The ichor shimmered between them, caught in the air like a question too dreadful to be spoken.
Arkeia whispered, voice breaking between devotion and terror:
"My lord… is this her end… or my beginning?"
Balfazar lowered his hand, the golden ichor spiraling in orbit around his palm—like a miniature sun slowly swallowed by shadow. His grin returned, cruel and tender all at once.
"Yes."
"My rose," he said softly, the words bending the air like prophecy spoken before the world had been born.
Arkeia hesitated—caught between her own will and something deeper, older, pulling her forward.
Then, as though the thought had never belonged to her at all, she stepped toward the altar.
Every footfall felt borrowed.
Her lips parted.
The golden ichor brushed her tongue, and breath shattered. Her spine arched, ribs straining to cage the invasion as light and shadow warred through her veins. Her eyes flared white—not with purity, but with contradiction made flesh.
She cried out—
not in agony, but in arrival.
The sound split into two voices—mortal and divine—reverberating through the broken vaults of the Sanctum, clinging to the stone as if the walls themselves had learned her name.
Held aloft by unseen will, Mar'aya gave voice to surrender twisted against her will.
It escaped her throat like a prayer dragged from iron, a sound meant for defiance but breaking into something that bent toward him despite itself.
"End Script…" Balfazar whispered, his grin widening with satisfaction. "Bind."
Behind her, Balfazar's companions rose as one. No word, no glance—only silence shaped into reverence, as if the bond itself required their witness.
A tether formed—radiant, coiling, impossible. Not a line, but a braid of soul-thread and reversed purpose. It bound them like mirrored prayers abandoned by heaven.
They pulsed in unison.
Light bent around them. The air recoiled, unsure what it was witnessing. The glyph still glowed between Balfazar's fingers, fading slowly as the bond asserted its claim.
Elissa swayed where she stood, eyes glassy, tears sliding unbidden down her cheeks—grief and rapture entwined in a silence she could not name.
Vharn hummed through his tears, a broken melody trembling in the air. From across the veil, Voidstor slipped into being, curling close as if summoned by sorrow, its purr thrumming in eerie harmony with the hymn.

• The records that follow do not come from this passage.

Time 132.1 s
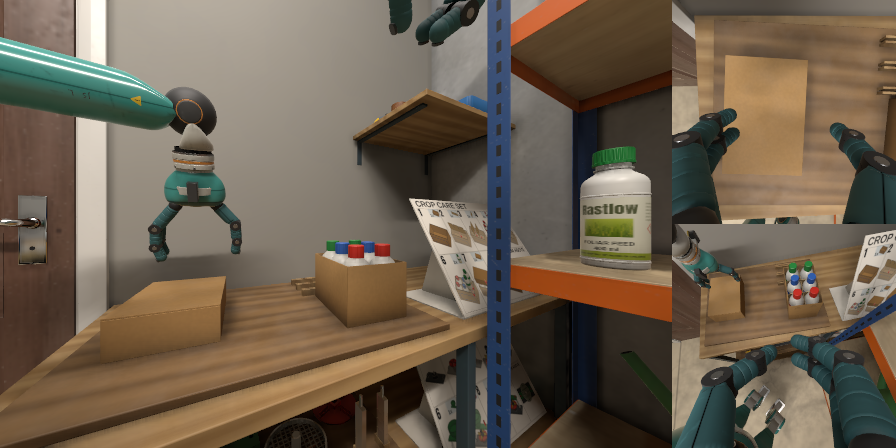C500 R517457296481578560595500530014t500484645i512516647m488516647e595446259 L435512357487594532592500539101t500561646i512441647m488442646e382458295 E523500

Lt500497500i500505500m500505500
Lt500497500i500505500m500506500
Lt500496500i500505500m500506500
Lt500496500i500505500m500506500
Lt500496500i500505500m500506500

Caelinda whispered in a tongue older than birth, clutching her stomach as if something within her answered.
Mar'aya's form dimmed—not with death.
But with surrender.
Arkeia's burned brighter.
The tether shivered once—an unholy heartbeat.
Then sealed.
Not with sound.
But with recognition.
The stars paused—hung in the void like guilty witnesses.
The Old Ones stirred in their cages, chains rattling with the groan of forgotten law.
The Outer Gods held their breath, vast infinities leaning inward to watch.
Balance—long thought unbreakable—was rewritten.
The Dawnborne Dyad had been born.
One goddess of twilight.
One priestess ascending.
Two voices—now one song.
A hymn neither heaven nor hell had prepared to hear.
Both tethered beneath the Eye of the Promised One.
And Balfazar—
He said nothing.
He only watched.
His wings unfurled but did not move, vast and still as if the night sky itself had chosen to rest upon his shoulders.
The Promised Eye blinked once—an emerald verdict that rippled across existence.
And the Sanctum, knowing it had witnessed its own erasure, collapsed into silence.